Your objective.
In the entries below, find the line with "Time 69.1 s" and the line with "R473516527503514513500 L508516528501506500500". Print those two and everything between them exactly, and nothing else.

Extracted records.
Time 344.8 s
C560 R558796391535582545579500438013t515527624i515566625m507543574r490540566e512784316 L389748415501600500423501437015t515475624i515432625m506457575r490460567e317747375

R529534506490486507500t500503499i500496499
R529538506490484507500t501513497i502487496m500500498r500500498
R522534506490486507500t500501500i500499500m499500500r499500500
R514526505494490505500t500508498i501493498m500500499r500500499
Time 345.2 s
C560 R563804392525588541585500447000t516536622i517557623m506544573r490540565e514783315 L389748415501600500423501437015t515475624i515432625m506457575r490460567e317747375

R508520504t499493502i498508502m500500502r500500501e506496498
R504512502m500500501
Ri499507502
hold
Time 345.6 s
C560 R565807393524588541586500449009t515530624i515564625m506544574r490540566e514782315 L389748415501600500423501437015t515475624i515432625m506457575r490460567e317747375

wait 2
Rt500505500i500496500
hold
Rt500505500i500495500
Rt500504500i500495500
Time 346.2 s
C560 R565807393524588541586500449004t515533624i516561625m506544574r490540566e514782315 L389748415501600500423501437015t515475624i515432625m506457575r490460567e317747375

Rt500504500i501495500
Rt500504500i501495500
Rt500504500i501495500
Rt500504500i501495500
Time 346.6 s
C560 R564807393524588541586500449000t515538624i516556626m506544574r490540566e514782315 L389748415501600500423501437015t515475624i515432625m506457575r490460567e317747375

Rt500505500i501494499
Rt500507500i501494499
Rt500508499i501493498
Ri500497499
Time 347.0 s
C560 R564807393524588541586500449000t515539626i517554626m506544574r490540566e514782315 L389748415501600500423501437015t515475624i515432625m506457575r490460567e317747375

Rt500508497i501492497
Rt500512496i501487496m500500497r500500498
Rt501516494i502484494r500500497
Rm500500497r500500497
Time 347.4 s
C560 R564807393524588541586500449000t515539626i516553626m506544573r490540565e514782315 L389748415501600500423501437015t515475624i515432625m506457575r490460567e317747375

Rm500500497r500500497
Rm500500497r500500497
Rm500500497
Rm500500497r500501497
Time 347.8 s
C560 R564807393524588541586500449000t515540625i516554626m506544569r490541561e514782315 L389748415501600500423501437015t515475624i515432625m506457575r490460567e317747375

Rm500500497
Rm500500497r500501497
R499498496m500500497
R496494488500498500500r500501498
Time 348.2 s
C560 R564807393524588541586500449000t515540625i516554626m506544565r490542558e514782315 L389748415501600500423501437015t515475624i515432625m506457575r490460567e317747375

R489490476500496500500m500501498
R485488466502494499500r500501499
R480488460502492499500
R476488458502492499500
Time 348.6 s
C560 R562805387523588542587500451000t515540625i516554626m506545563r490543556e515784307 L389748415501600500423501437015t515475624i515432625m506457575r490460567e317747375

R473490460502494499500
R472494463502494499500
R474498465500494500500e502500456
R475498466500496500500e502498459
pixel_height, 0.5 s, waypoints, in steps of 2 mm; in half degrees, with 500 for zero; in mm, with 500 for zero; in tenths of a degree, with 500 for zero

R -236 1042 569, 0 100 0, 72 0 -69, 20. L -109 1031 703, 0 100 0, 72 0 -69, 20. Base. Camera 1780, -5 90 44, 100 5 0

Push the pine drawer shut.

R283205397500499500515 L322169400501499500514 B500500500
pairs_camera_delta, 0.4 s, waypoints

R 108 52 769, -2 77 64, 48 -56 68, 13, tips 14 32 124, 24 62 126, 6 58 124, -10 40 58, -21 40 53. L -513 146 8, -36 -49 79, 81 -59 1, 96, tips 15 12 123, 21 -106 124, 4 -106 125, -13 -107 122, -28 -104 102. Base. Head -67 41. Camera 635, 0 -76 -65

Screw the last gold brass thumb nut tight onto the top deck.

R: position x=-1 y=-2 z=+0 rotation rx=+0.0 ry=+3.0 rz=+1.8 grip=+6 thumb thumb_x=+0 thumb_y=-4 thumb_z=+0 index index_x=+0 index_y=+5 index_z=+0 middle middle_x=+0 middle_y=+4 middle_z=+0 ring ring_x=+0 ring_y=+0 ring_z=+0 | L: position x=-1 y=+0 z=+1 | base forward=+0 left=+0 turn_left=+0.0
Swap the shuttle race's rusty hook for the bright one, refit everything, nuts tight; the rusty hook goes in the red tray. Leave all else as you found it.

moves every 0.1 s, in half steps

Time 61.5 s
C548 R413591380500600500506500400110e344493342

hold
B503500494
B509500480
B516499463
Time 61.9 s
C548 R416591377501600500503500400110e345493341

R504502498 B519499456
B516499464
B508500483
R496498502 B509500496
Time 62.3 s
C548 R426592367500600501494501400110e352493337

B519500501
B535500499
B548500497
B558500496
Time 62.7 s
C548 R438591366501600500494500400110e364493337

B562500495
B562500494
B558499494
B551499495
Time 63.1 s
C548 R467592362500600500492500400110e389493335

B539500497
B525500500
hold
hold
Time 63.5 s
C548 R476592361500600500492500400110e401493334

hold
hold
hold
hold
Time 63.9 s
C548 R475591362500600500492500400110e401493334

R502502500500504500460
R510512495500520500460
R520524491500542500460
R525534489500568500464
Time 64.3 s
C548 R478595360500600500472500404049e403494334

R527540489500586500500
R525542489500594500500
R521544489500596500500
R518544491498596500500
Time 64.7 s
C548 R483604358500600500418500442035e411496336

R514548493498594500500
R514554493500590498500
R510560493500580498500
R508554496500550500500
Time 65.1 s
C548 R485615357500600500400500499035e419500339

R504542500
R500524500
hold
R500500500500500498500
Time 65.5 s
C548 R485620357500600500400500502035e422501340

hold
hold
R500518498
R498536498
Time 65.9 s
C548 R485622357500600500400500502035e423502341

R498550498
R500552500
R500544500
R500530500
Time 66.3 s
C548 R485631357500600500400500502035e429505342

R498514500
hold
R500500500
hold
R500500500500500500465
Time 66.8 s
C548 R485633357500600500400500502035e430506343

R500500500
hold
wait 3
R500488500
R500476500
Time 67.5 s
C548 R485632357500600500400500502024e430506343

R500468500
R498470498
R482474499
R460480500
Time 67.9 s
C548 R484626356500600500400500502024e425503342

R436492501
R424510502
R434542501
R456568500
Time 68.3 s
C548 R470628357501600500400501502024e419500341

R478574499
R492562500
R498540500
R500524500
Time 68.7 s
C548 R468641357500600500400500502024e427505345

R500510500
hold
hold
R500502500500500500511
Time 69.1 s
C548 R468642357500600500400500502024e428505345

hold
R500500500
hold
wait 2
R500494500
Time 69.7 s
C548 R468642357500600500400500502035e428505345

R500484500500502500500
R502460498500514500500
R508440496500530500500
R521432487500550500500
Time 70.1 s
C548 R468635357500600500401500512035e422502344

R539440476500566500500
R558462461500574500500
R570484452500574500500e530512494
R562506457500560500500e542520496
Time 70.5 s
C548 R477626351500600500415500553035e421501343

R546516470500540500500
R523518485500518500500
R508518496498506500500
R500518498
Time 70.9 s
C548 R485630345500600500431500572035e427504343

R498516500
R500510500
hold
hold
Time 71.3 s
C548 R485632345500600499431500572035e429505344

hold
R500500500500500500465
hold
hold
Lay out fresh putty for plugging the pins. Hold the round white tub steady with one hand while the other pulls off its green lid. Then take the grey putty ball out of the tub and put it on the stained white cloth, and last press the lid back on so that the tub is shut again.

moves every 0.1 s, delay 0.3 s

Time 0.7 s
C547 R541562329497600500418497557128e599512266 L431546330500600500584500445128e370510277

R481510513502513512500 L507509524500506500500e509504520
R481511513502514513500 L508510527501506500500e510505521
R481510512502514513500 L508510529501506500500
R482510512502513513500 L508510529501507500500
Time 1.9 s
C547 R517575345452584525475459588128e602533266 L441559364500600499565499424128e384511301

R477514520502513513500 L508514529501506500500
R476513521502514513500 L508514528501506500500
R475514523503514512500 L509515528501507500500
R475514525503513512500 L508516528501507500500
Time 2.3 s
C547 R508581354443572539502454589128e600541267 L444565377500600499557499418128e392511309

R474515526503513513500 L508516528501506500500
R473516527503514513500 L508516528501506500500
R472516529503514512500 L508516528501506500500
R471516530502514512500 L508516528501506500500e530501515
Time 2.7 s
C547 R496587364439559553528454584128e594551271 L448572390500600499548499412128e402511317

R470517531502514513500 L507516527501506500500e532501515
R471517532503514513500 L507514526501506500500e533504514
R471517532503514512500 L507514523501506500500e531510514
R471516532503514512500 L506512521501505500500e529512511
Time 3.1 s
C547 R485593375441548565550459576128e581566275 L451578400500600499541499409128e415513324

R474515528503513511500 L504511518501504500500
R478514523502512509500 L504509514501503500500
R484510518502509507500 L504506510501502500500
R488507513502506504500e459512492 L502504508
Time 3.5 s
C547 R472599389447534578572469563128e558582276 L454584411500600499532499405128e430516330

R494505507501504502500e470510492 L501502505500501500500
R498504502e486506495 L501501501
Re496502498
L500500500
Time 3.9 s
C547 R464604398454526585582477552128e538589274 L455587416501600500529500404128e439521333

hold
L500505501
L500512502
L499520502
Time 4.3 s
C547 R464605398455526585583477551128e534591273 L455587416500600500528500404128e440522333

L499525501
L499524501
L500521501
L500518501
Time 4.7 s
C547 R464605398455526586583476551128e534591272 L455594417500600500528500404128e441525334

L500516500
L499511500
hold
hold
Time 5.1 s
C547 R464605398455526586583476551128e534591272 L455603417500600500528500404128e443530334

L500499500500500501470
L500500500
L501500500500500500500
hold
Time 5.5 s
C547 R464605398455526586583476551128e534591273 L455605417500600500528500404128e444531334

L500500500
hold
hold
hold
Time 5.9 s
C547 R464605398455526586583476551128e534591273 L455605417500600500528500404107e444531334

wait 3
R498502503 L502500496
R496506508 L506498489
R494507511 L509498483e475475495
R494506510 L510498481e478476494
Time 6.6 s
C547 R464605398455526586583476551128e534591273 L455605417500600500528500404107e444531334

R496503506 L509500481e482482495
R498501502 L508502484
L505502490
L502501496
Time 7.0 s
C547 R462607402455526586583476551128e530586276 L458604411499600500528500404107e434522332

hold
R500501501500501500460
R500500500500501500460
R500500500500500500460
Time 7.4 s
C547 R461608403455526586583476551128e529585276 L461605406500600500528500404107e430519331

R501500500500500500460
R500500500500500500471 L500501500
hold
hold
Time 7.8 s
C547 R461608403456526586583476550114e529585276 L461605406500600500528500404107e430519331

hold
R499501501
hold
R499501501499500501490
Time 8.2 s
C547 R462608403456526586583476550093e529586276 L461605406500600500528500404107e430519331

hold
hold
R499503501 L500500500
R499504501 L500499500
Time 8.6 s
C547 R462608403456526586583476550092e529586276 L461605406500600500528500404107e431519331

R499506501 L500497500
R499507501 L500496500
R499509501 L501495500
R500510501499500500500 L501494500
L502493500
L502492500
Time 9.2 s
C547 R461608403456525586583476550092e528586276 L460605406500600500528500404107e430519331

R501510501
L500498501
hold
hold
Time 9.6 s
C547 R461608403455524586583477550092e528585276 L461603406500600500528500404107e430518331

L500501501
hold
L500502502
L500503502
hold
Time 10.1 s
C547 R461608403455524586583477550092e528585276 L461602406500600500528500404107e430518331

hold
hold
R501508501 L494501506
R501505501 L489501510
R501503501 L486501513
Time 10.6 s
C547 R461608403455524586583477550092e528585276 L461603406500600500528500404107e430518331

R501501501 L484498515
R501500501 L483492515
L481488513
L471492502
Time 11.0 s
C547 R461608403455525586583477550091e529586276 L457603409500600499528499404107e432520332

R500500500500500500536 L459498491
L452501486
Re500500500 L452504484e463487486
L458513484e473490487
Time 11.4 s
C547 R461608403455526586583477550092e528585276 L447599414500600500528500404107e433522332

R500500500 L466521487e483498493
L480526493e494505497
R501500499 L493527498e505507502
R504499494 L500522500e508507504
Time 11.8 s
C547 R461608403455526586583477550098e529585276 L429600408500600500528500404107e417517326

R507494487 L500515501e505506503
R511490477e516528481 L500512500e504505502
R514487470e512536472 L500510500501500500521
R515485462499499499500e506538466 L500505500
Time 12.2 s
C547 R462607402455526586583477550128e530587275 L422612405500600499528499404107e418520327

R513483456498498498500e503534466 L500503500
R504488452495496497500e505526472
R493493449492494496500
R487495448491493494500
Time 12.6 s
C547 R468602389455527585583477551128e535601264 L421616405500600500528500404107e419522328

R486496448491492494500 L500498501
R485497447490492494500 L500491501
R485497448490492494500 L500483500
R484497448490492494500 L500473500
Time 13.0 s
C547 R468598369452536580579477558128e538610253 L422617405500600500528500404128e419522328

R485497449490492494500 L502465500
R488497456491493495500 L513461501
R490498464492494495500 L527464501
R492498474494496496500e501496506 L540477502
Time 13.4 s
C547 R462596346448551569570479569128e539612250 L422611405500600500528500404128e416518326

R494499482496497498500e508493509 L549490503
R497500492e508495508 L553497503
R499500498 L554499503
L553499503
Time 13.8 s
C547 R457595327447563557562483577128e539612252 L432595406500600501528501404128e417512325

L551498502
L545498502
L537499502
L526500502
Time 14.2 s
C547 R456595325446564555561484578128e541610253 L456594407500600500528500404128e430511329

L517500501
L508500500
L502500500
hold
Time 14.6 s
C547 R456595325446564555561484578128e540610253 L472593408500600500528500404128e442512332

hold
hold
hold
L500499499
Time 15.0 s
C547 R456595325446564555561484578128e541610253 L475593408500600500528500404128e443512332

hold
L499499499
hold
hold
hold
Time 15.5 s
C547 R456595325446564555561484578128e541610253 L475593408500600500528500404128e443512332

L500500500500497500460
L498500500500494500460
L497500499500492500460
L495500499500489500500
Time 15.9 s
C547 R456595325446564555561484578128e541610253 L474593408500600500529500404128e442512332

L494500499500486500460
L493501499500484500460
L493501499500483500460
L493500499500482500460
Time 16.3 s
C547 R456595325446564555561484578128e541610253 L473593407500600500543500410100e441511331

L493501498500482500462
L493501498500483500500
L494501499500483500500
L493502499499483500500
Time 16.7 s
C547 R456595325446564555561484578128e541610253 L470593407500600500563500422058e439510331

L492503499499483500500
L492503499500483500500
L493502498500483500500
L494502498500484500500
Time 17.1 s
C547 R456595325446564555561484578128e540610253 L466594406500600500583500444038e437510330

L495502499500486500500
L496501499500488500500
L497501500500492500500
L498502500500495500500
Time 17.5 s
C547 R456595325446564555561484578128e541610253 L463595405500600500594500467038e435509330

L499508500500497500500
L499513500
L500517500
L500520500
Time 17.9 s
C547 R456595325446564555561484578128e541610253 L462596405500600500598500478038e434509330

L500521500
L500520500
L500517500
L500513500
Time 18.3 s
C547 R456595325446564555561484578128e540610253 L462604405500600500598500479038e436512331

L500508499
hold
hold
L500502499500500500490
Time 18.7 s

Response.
Time 69.1 s
C548 R468642357500600500400500502024e428505345

hold
R500500500
hold
wait 2
R500494500
Time 69.7 s
C548 R468642357500600500400500502035e428505345

R500484500500502500500
R502460498500514500500
R508440496500530500500
R521432487500550500500
Time 70.1 s
C548 R468635357500600500401500512035e422502344

R539440476500566500500
R558462461500574500500
R570484452500574500500e530512494
R562506457500560500500e542520496
Time 70.5 s
C548 R477626351500600500415500553035e421501343

R546516470500540500500
R523518485500518500500
R508518496498506500500
R500518498
Time 70.9 s
C548 R485630345500600500431500572035e427504343

R498516500
R500510500
hold
hold
Time 71.3 s
C548 R485632345500600499431500572035e429505344

hold
R500500500500500500465
hold
hold
Lay out fresh putty for plugging the pins. Hold the round white tub steady with one hand while the other pulls off its green lid. Then take the grey putty ball out of the tub and put it on the stained white cloth, and last press the lid back on so that the tub is shut again.

moves every 0.1 s, delay 0.3 s

Time 0.7 s
C547 R541562329497600500418497557128e599512266 L431546330500600500584500445128e370510277

R481510513502513512500 L507509524500506500500e509504520
R481511513502514513500 L508510527501506500500e510505521
R481510512502514513500 L508510529501506500500
R482510512502513513500 L508510529501507500500
Time 1.9 s
C547 R517575345452584525475459588128e602533266 L441559364500600499565499424128e384511301

R477514520502513513500 L508514529501506500500
R476513521502514513500 L508514528501506500500
R475514523503514512500 L509515528501507500500
R475514525503513512500 L508516528501507500500
Time 2.3 s
C547 R508581354443572539502454589128e600541267 L444565377500600499557499418128e392511309

R474515526503513513500 L508516528501506500500
R473516527503514513500 L508516528501506500500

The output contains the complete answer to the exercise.